A social media campaign against Japanese employers forcing women to wear high heels to work has drawn support from tens of thousands of people, including over 15,000 signatures on an online petition…reports Asian Lite News

Yumi Ishikawa, a 32-year-old actress and model, started the protest movement by tweeting a message in January about suffering from wearing heels every day, which has received around 100,000 likes or retweets.

“I want to lose the custom that a woman must wear heels and pumps at work some day. Why do I have to work while my feet hurt,” she tweeted.

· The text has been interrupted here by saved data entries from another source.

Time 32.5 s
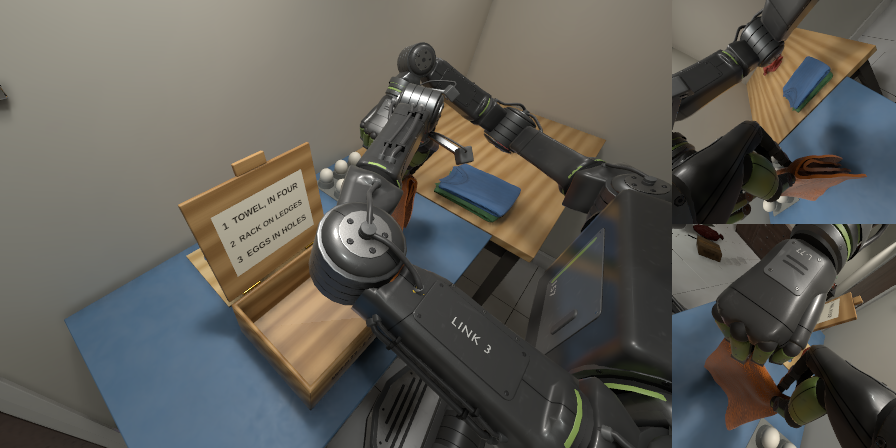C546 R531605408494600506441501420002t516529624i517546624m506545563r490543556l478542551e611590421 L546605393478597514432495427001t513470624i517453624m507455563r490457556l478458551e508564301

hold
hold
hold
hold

Following the huge wave of support, she created the hashtag #KuToo — a mixture of “kutsu” (shoe in Japanese) and “kutsuu” (pain), and a play on the universal #MeToo movement.

Many women responded with messages describing their own experiences and expressing similar complaints, with some of them even posting pictures of sores on their feet caused by wearing heels on a daily basis.

Ishikawa then started a petition on with an aim to get support against firms differentiating between genders while establishing rules of etiquette for employees, and ending the custom of women having to wear high heels due to their detrimental impact on health and productivity.

The campaign, started a week ago, has received a promising response with more than 15,000 signatures — well on its way to the target of 25,000.

Most companies and public organisations in Japan have a dress code requiring its employees to wear a suit and dark-coloured shoes for men, and skirts and heels for women.

However, a growing number of firms are relaxing the norms on grounds of comfort.